Now I have a colleague
I did a test.
I compiled this code:
float f1(float x) { return x*3.14; }
float f2(float x) { return x*3.14F; }
Using gcc 4.5.1 for i686 with optimization -O2.
This was the assembly code generated for f1:
pushl %ebp
movl %esp, %ebp
subl $4, %esp # Allocate 4 bytes on the stack
fldl .LC0 # Load a double-precision floating point constant
fmuls 8(%ebp) # Multiply by parameter
fstps -4(%ebp) # Store single-precision result on the stack
flds -4(%ebp) # Load single-precision result from the stack
leave
ret
And this is the assembly code generated for f2:
pushl %ebp
flds .LC2 # Load a single-precision floating point constant
movl %esp, %ebp
fmuls 8(%ebp) # Multiply by parameter
popl %ebp
ret
So the interesting thing is that for f1, the compiler stored the value and re-loaded it just to make sure that the result was truncated to single-precision.

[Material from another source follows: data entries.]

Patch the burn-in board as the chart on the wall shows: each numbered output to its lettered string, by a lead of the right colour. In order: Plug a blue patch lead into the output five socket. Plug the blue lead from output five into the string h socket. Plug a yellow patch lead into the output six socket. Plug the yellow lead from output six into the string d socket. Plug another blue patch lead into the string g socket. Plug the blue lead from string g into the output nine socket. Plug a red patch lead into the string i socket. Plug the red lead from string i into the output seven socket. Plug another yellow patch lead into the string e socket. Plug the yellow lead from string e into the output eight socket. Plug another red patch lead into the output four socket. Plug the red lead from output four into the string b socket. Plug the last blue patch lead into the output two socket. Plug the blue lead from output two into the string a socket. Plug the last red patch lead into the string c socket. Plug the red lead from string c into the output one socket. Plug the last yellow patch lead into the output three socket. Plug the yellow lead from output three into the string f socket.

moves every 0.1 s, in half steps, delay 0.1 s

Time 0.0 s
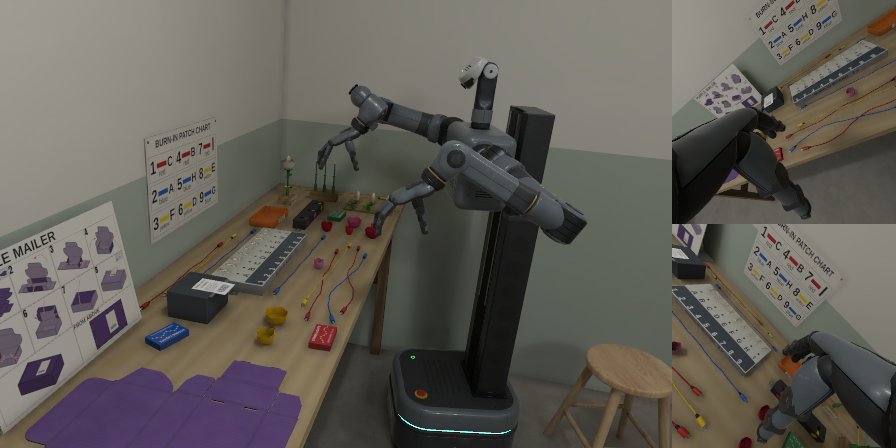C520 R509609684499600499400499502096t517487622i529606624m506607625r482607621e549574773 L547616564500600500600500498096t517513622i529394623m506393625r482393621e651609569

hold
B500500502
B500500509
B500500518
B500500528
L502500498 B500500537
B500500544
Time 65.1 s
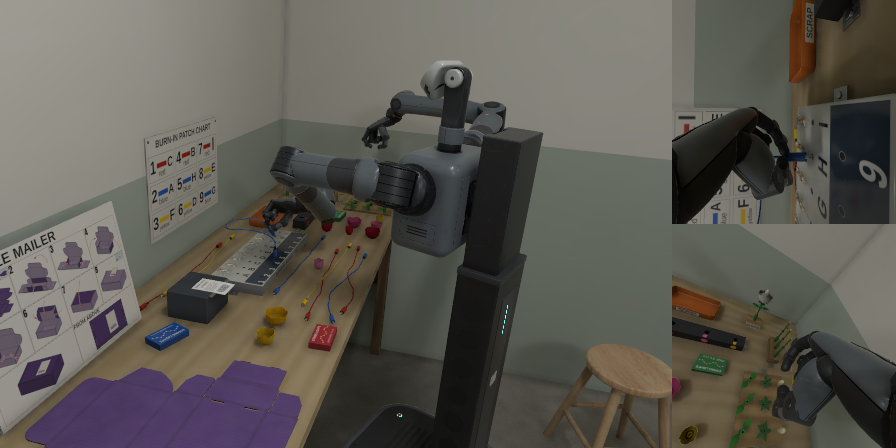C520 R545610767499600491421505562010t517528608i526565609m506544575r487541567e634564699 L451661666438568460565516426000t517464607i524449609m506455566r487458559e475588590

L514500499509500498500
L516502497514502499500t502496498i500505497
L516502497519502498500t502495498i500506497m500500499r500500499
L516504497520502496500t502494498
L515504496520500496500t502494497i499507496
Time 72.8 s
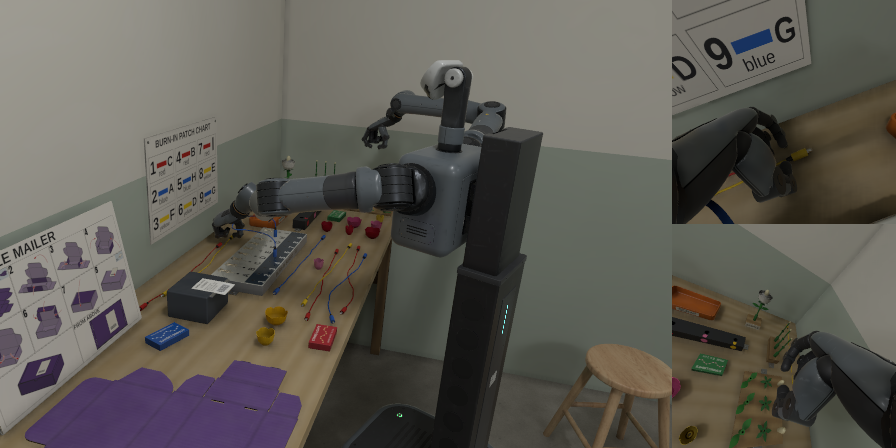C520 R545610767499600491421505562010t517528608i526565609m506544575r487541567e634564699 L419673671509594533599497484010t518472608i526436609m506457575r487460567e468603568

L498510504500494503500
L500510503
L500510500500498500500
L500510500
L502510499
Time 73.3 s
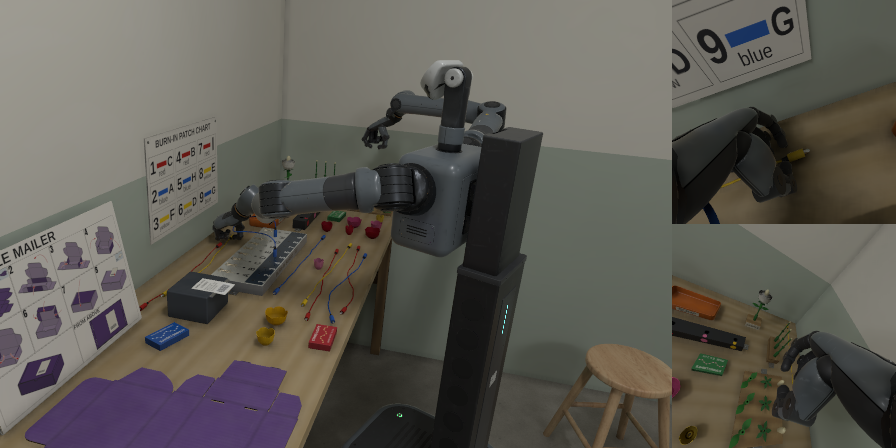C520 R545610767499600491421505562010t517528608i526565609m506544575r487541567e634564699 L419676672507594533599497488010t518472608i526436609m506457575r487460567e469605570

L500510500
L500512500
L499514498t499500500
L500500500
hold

If we use the -ffast-math option, then this difference is significantly reduced:
pushl %ebp
fldl .LC0 # Load double-precision constant
movl %esp, %ebp
fmuls 8(%ebp) # multiply by parameter
popl %ebp
ret
pushl %ebp
flds .LC2 # Load single-precision constant
movl %esp, %ebp
fmuls 8(%ebp) # multiply by parameter
popl %ebp
ret
But there is still the difference between loading a single or double precision constant.
These are the results with gcc 5.2.1 for x86-64 with optimization -O2:
f1:
cvtss2sd %xmm0, %xmm0 # Convert arg to double precision
mulsd .LC0(%rip), %xmm0 # Double-precision multiply
cvtsd2ss %xmm0, %xmm0 # Convert to single-precision
ret
f2:
mulss .LC2(%rip), %xmm0 # Single-precision multiply
ret
With -ffast-math, the results are the same.